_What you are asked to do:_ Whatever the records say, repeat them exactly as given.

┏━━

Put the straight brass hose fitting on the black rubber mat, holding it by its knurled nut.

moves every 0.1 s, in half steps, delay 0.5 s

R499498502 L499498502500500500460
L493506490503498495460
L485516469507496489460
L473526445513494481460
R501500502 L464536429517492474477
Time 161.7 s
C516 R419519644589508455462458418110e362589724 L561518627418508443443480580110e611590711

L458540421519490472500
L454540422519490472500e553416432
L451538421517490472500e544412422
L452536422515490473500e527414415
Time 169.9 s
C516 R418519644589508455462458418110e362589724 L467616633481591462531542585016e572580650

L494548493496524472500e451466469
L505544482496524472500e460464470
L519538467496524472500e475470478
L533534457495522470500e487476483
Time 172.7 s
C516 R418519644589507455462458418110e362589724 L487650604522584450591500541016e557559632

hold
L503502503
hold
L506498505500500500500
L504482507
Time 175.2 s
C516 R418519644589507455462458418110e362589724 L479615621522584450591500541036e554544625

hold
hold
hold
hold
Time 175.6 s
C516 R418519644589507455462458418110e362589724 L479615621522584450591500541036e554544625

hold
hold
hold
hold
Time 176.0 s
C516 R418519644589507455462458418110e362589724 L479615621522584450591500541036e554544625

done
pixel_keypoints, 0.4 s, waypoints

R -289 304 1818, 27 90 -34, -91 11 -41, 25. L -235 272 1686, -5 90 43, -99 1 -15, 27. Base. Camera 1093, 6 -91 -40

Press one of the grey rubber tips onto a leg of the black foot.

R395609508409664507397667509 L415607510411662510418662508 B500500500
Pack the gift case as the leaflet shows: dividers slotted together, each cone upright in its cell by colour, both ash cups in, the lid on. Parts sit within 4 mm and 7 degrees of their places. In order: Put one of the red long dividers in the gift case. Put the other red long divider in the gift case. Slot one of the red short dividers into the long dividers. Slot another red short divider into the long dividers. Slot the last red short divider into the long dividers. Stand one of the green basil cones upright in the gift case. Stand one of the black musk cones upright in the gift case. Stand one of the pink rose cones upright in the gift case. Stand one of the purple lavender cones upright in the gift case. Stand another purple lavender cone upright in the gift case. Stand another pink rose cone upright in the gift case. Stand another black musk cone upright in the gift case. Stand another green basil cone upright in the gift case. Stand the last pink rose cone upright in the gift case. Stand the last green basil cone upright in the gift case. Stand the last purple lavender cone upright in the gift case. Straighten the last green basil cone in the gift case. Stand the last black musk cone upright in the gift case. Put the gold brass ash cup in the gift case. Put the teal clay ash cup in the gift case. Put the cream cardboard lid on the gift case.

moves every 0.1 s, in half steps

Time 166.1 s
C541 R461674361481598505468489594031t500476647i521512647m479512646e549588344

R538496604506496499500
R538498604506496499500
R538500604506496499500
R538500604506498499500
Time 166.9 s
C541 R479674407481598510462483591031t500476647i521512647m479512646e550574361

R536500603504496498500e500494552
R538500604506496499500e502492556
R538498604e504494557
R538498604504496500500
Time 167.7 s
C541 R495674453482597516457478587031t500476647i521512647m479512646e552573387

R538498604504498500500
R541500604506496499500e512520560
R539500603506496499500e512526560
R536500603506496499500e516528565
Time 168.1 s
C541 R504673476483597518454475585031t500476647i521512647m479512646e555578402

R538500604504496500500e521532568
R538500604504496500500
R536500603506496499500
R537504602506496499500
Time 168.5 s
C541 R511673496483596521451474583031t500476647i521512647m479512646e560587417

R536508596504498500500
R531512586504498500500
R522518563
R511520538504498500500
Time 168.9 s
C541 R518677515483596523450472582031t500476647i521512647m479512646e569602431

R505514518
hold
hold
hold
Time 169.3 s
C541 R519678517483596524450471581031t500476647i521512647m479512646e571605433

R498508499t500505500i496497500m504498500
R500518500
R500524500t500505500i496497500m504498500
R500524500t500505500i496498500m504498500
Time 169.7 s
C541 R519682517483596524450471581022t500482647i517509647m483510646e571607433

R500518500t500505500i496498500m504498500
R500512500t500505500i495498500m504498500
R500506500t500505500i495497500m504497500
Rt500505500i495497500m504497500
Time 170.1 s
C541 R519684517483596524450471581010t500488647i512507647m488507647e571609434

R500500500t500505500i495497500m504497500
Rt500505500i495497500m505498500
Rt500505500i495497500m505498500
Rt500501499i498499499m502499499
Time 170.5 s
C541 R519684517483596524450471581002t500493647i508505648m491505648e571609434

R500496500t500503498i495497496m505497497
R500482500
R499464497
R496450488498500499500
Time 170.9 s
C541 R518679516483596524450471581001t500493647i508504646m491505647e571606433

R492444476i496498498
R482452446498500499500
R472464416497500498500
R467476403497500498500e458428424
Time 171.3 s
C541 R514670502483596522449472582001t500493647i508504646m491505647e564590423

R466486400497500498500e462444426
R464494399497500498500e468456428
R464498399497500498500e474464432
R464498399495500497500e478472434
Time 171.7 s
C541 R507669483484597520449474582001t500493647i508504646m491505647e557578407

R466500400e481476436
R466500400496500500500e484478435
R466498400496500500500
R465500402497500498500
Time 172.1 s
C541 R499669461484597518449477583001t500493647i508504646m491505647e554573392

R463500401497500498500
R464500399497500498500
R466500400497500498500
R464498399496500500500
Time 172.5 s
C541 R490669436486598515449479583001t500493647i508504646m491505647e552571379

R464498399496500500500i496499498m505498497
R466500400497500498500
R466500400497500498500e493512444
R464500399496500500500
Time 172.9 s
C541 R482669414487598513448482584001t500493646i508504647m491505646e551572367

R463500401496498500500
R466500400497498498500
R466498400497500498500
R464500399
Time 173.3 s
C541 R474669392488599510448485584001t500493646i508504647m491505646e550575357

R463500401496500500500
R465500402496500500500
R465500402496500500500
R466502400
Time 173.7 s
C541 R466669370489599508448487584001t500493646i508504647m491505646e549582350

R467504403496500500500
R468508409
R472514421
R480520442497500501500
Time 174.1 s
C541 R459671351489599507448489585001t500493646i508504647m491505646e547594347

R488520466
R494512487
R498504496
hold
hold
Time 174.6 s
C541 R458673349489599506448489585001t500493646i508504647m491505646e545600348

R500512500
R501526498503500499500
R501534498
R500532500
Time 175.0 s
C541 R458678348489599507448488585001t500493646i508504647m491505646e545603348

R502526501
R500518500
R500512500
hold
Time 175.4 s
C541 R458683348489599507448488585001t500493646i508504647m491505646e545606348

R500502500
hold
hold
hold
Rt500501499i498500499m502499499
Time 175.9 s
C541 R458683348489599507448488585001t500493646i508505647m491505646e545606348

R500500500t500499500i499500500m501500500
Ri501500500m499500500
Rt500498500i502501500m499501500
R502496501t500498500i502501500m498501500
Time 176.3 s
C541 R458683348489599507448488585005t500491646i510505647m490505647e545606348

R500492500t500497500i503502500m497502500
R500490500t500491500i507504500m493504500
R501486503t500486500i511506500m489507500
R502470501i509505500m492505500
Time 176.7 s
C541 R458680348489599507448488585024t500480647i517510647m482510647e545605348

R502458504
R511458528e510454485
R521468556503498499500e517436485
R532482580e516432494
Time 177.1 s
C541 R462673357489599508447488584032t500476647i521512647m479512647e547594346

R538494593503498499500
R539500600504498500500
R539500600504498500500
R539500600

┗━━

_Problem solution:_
Put the straight brass hose fitting on the black rubber mat, holding it by its knurled nut.

moves every 0.1 s, in half steps, delay 0.5 s

R499498502 L499498502500500500460
L493506490503498495460
L485516469507496489460
L473526445513494481460
R501500502 L464536429517492474477
Time 161.7 s
C516 R419519644589508455462458418110e362589724 L561518627418508443443480580110e611590711

L458540421519490472500
L454540422519490472500e553416432
L451538421517490472500e544412422
L452536422515490473500e527414415
Time 169.9 s
C516 R418519644589508455462458418110e362589724 L467616633481591462531542585016e572580650

L494548493496524472500e451466469
L505544482496524472500e460464470
L519538467496524472500e475470478
L533534457495522470500e487476483
Time 172.7 s
C516 R418519644589507455462458418110e362589724 L487650604522584450591500541016e557559632

hold
L503502503
hold
L506498505500500500500
L504482507
Time 175.2 s
C516 R418519644589507455462458418110e362589724 L479615621522584450591500541036e554544625

hold
hold
hold
hold
Time 175.6 s
C516 R418519644589507455462458418110e362589724 L479615621522584450591500541036e554544625

hold
hold
hold
hold
Time 176.0 s
C516 R418519644589507455462458418110e362589724 L479615621522584450591500541036e554544625

done
pixel_keypoints, 0.4 s, waypoints

R -289 304 1818, 27 90 -34, -91 11 -41, 25. L -235 272 1686, -5 90 43, -99 1 -15, 27. Base. Camera 1093, 6 -91 -40

Press one of the grey rubber tips onto a leg of the black foot.

R395609508409664507397667509 L415607510411662510418662508 B500500500
Pack the gift case as the leaflet shows: dividers slotted together, each cone upright in its cell by colour, both ash cups in, the lid on. Parts sit within 4 mm and 7 degrees of their places. In order: Put one of the red long dividers in the gift case. Put the other red long divider in the gift case. Slot one of the red short dividers into the long dividers. Slot another red short divider into the long dividers. Slot the last red short divider into the long dividers. Stand one of the green basil cones upright in the gift case. Stand one of the black musk cones upright in the gift case. Stand one of the pink rose cones upright in the gift case. Stand one of the purple lavender cones upright in the gift case. Stand another purple lavender cone upright in the gift case. Stand another pink rose cone upright in the gift case. Stand another black musk cone upright in the gift case. Stand another green basil cone upright in the gift case. Stand the last pink rose cone upright in the gift case. Stand the last green basil cone upright in the gift case. Stand the last purple lavender cone upright in the gift case. Straighten the last green basil cone in the gift case. Stand the last black musk cone upright in the gift case. Put the gold brass ash cup in the gift case. Put the teal clay ash cup in the gift case. Put the cream cardboard lid on the gift case.

moves every 0.1 s, in half steps

Time 166.1 s
C541 R461674361481598505468489594031t500476647i521512647m479512646e549588344

R538496604506496499500
R538498604506496499500
R538500604506496499500
R538500604506498499500
Time 166.9 s
C541 R479674407481598510462483591031t500476647i521512647m479512646e550574361

R536500603504496498500e500494552
R538500604506496499500e502492556
R538498604e504494557
R538498604504496500500
Time 167.7 s
C541 R495674453482597516457478587031t500476647i521512647m479512646e552573387

R538498604504498500500
R541500604506496499500e512520560
R539500603506496499500e512526560
R536500603506496499500e516528565
Time 168.1 s
C541 R504673476483597518454475585031t500476647i521512647m479512646e555578402

R538500604504496500500e521532568
R538500604504496500500
R536500603506496499500
R537504602506496499500
Time 168.5 s
C541 R511673496483596521451474583031t500476647i521512647m479512646e560587417

R536508596504498500500
R531512586504498500500
R522518563
R511520538504498500500
Time 168.9 s
C541 R518677515483596523450472582031t500476647i521512647m479512646e569602431

R505514518
hold
hold
hold
Time 169.3 s
C541 R519678517483596524450471581031t500476647i521512647m479512646e571605433

R498508499t500505500i496497500m504498500
R500518500
R500524500t500505500i496497500m504498500
R500524500t500505500i496498500m504498500
Time 169.7 s
C541 R519682517483596524450471581022t500482647i517509647m483510646e571607433

R500518500t500505500i496498500m504498500
R500512500t500505500i495498500m504498500
R500506500t500505500i495497500m504497500
Rt500505500i495497500m504497500
Time 170.1 s
C541 R519684517483596524450471581010t500488647i512507647m488507647e571609434

R500500500t500505500i495497500m504497500
Rt500505500i495497500m505498500
Rt500505500i495497500m505498500
Rt500501499i498499499m502499499
Time 170.5 s
C541 R519684517483596524450471581002t500493647i508505648m491505648e571609434

R500496500t500503498i495497496m505497497
R500482500
R499464497
R496450488498500499500
Time 170.9 s
C541 R518679516483596524450471581001t500493647i508504646m491505647e571606433

R492444476i496498498
R482452446498500499500
R472464416497500498500
R467476403497500498500e458428424
Time 171.3 s
C541 R514670502483596522449472582001t500493647i508504646m491505647e564590423

R466486400497500498500e462444426
R464494399497500498500e468456428
R464498399497500498500e474464432
R464498399495500497500e478472434
Time 171.7 s
C541 R507669483484597520449474582001t500493647i508504646m491505647e557578407

R466500400e481476436
R466500400496500500500e484478435
R466498400496500500500
R465500402497500498500
Time 172.1 s
C541 R499669461484597518449477583001t500493647i508504646m491505647e554573392

R463500401497500498500
R464500399497500498500
R466500400497500498500
R464498399496500500500
Time 172.5 s
C541 R490669436486598515449479583001t500493647i508504646m491505647e552571379

R464498399496500500500i496499498m505498497
R466500400497500498500
R466500400497500498500e493512444
R464500399496500500500
Time 172.9 s
C541 R482669414487598513448482584001t500493646i508504647m491505646e551572367

R463500401496498500500
R466500400497498498500
R466498400497500498500
R464500399
Time 173.3 s
C541 R474669392488599510448485584001t500493646i508504647m491505646e550575357

R463500401496500500500
R465500402496500500500
R465500402496500500500
R466502400
Time 173.7 s
C541 R466669370489599508448487584001t500493646i508504647m491505646e549582350

R467504403496500500500
R468508409
R472514421
R480520442497500501500
Time 174.1 s
C541 R459671351489599507448489585001t500493646i508504647m491505646e547594347

R488520466
R494512487
R498504496
hold
hold
Time 174.6 s
C541 R458673349489599506448489585001t500493646i508504647m491505646e545600348

R500512500
R501526498503500499500
R501534498
R500532500
Time 175.0 s
C541 R458678348489599507448488585001t500493646i508504647m491505646e545603348

R502526501
R500518500
R500512500
hold
Time 175.4 s
C541 R458683348489599507448488585001t500493646i508504647m491505646e545606348

R500502500
hold
hold
hold
Rt500501499i498500499m502499499
Time 175.9 s
C541 R458683348489599507448488585001t500493646i508505647m491505646e545606348

R500500500t500499500i499500500m501500500
Ri501500500m499500500
Rt500498500i502501500m499501500
R502496501t500498500i502501500m498501500
Time 176.3 s
C541 R458683348489599507448488585005t500491646i510505647m490505647e545606348

R500492500t500497500i503502500m497502500
R500490500t500491500i507504500m493504500
R501486503t500486500i511506500m489507500
R502470501i509505500m492505500
Time 176.7 s
C541 R458680348489599507448488585024t500480647i517510647m482510647e545605348

R502458504
R511458528e510454485
R521468556503498499500e517436485
R532482580e516432494
Time 177.1 s
C541 R462673357489599508447488584032t500476647i521512647m479512647e547594346

R538494593503498499500
R539500600504498500500
R539500600504498500500
R539500600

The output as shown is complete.